Как человеку, вставшему лицом к лицу с необходимостью, перед которой он бессилен, распорядиться своей свободой: смириться, сдаться, отступить? Нет, отвечает Макьявелли, «натиск лучше, чем осторожность, ибо фортуна — женщина, и кто хочет с ней сладить, должен колотить ее и пинать — таким она поддается скорее, чем тем, кто холодно берется за дело». Что за странность, откуда взялась эта метафора в холодном мире политических формул? Странного здесь, однако, ничего нет: политика у Макьявелли в какой-то момент, действительно, перерастает в поэзию или, скажем осторожнее, в искусство. Фортуна — женщина, не только потому, что, как женщина, изменчива и капризна, но и потому что способна словно замереть в восхищении перед героическим жестом: женщин восхищают герои, ибо в героическом действии есть красота. Государь Макьявелли — своего рода художник, он подходит к истории, как скульптор к глыбе мрамора. Политика, как и всякое искусство, есть подражание, подражать следует великим, а самые великие, основатели государств и империй, видели в истории послушное и пластичное вещество, которому они придавали форму по воле своей и желанию. Такой материей, ждущей лишь резца художника, является современная Италия. И когда, закончив свою очень часто кровавую работу, художник откладывает в сторону резец, мастерская преображается в сцену и зрители (те самые, для которых резец скульптора только что был топором палача), восхищенные, как и Фортуна, красотой исторического спектакля, встречают аплодисментами его главного постановщика и актера.
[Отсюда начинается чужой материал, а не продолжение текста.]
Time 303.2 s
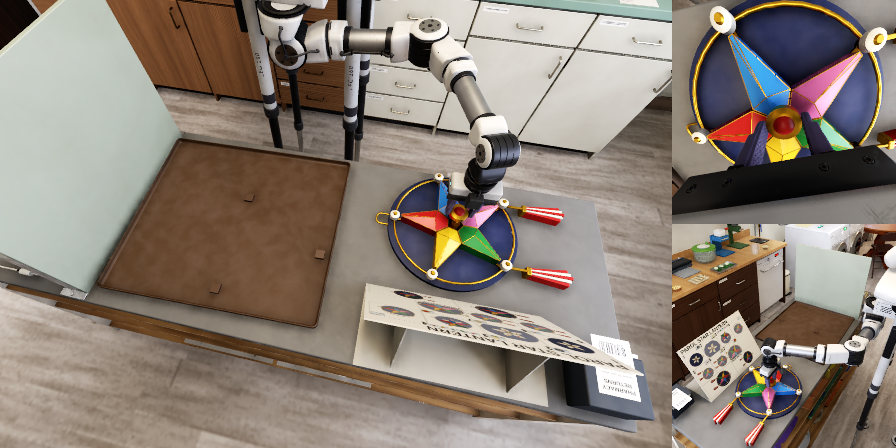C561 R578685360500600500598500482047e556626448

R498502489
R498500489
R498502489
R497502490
Тех, кто возмущался Макьявелли, более всего возмущала как раз седьмая глава «Государя», где рассказано о преступлениях Чезаре Борджа и где эти преступления представлены как самое наглядное и неопровержимое доказательство его доблести. Как правило, тех же лиц крайне шокировало и то обстоятельство, что некоторые художники Возрождения в качестве моделей для своих мадонн брали дам весьма вольного поведения. Вообще ренессансная красота часто вырастает из грязи: первым шагом к созданию пластически совершенного образа является расчленение трупа. И у Макьявелли мы встречаемся с аналогичным примером предельной эстетической сублимации: его новый государь строит свое государство как художник, и точно так же строит своего государя и вобще свой образ истории Макьявелли.
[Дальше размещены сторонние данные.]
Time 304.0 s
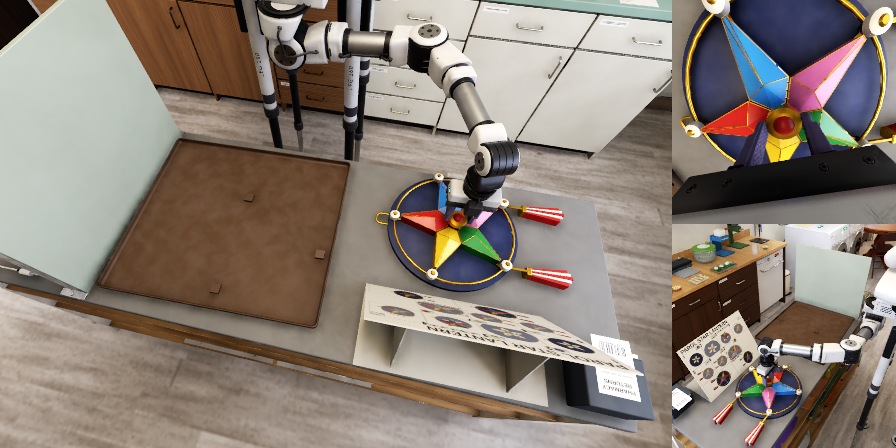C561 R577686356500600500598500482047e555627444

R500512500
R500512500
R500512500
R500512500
Дело, разумеется, не в том, что историю следует писать красиво (против риторической красивости Макьявелли решительно протестовал); дело в том, что смысл истории составляет формообразующая деятельность индивида. Нечего и говорить, что процесс, посредством которого Чезаре Борджа, в общем довольно заурядный политический интриган (каким он предстает в некоторых дипломатических донесениях Макьявелли), превратился в идеального государя, есть процесс всецело эстетический. Таким идеальным государем для Макьявелли никогда не мог бы стать, скажем, Людовик XI. Конечно, Макьявелли знал и признавал, что умение быть лисой не менее важно для государя, чем умение быть львом, но это в теории, а на деле лисицы ему не нравились, и никак не мог понравиться французский король: в нем не было красоты, и Фортуну он покорял не как мужчина покоряет женщину. Можно сказать, что историческая концепция Макьявелли представляет собой некий вариант неоплатонизма, перенесенный на почву истории. Историческая материя у Мкьявелли бесконечно изменчива и непостоянна, человек противопоставляет ей собственную изменчивость, собственную протеистичность. Одно лишь в нем должно быть неколебимо как гранит — воля. И если воля торжествует, то безграничный исторический динамизм отливается в эстетически (а следовательно, и политически) совершенные формы. Пример тому — Древний Рим. Это своего рода космос истории, вознесенный над ее бушующим хаосом.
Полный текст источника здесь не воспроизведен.